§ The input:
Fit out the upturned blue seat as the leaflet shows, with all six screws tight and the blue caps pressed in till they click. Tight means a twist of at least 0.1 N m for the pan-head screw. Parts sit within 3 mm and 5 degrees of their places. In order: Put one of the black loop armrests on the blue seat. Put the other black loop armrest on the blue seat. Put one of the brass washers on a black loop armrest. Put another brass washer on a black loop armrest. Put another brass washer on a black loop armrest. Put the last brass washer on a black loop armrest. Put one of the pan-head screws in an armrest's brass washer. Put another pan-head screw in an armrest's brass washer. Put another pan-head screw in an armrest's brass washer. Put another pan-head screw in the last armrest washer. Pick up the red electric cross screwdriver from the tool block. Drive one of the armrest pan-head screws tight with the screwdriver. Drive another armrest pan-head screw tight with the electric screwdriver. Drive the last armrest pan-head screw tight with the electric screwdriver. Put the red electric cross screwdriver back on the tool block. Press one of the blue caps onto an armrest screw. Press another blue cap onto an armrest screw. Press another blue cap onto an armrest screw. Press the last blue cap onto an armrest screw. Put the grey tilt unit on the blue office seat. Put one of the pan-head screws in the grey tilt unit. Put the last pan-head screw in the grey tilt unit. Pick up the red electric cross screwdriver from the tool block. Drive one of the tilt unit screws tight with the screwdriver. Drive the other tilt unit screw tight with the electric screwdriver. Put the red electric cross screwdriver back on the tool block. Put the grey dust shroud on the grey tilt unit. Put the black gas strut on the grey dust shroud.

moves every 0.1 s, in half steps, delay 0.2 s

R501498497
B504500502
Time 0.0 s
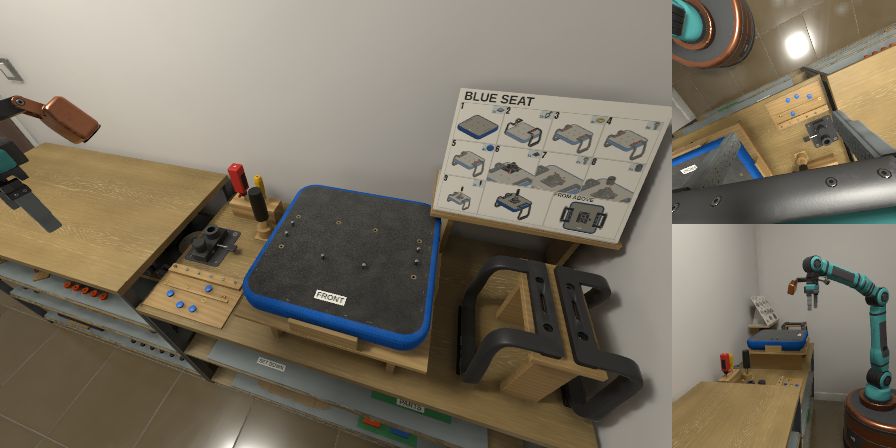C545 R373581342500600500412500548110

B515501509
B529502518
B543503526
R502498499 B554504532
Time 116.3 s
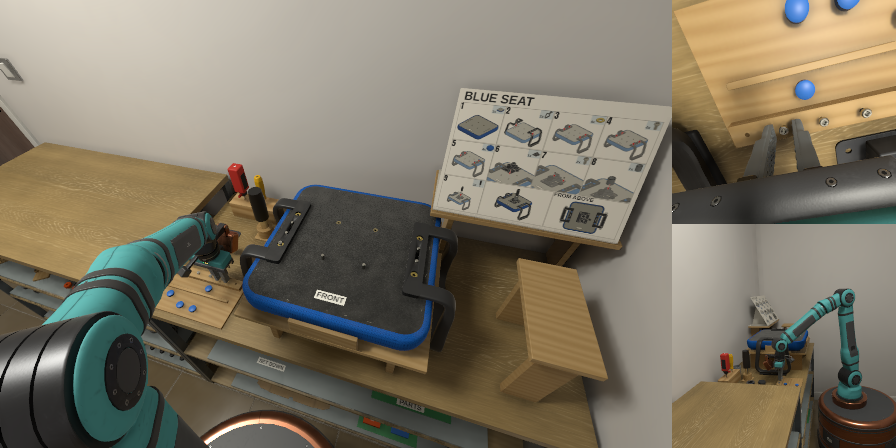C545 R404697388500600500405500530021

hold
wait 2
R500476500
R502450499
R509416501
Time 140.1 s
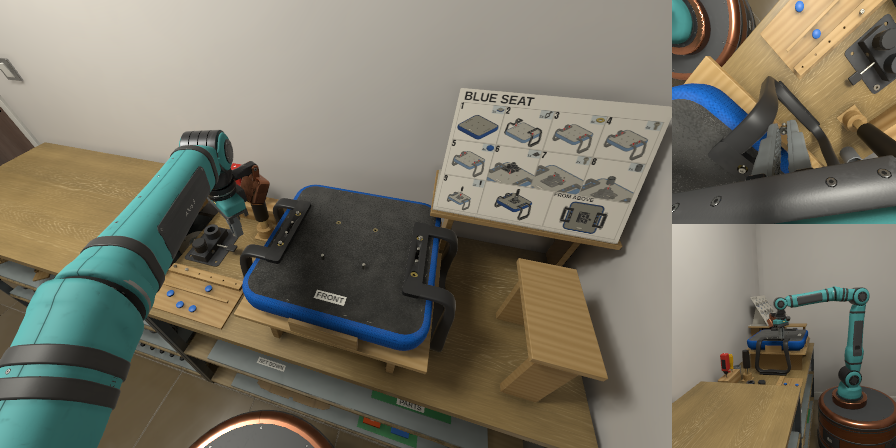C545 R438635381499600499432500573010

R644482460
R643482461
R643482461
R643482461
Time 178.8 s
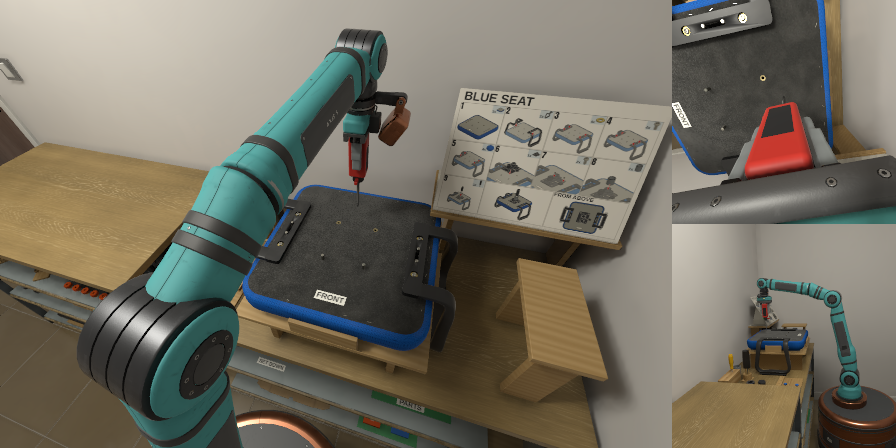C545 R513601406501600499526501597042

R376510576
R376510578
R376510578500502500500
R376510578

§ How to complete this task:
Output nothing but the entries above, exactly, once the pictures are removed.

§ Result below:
Fit out the upturned blue seat as the leaflet shows, with all six screws tight and the blue caps pressed in till they click. Tight means a twist of at least 0.1 N m for the pan-head screw. Parts sit within 3 mm and 5 degrees of their places. In order: Put one of the black loop armrests on the blue seat. Put the other black loop armrest on the blue seat. Put one of the brass washers on a black loop armrest. Put another brass washer on a black loop armrest. Put another brass washer on a black loop armrest. Put the last brass washer on a black loop armrest. Put one of the pan-head screws in an armrest's brass washer. Put another pan-head screw in an armrest's brass washer. Put another pan-head screw in an armrest's brass washer. Put another pan-head screw in the last armrest washer. Pick up the red electric cross screwdriver from the tool block. Drive one of the armrest pan-head screws tight with the screwdriver. Drive another armrest pan-head screw tight with the electric screwdriver. Drive the last armrest pan-head screw tight with the electric screwdriver. Put the red electric cross screwdriver back on the tool block. Press one of the blue caps onto an armrest screw. Press another blue cap onto an armrest screw. Press another blue cap onto an armrest screw. Press the last blue cap onto an armrest screw. Put the grey tilt unit on the blue office seat. Put one of the pan-head screws in the grey tilt unit. Put the last pan-head screw in the grey tilt unit. Pick up the red electric cross screwdriver from the tool block. Drive one of the tilt unit screws tight with the screwdriver. Drive the other tilt unit screw tight with the electric screwdriver. Put the red electric cross screwdriver back on the tool block. Put the grey dust shroud on the grey tilt unit. Put the black gas strut on the grey dust shroud.

moves every 0.1 s, in half steps, delay 0.2 s

R501498497
B504500502
Time 0.0 s
C545 R373581342500600500412500548110

B515501509
B529502518
B543503526
R502498499 B554504532
Time 116.3 s
C545 R404697388500600500405500530021

hold
wait 2
R500476500
R502450499
R509416501
Time 140.1 s
C545 R438635381499600499432500573010

R644482460
R643482461
R643482461
R643482461
Time 178.8 s
C545 R513601406501600499526501597042

R376510576
R376510578
R376510578500502500500
R376510578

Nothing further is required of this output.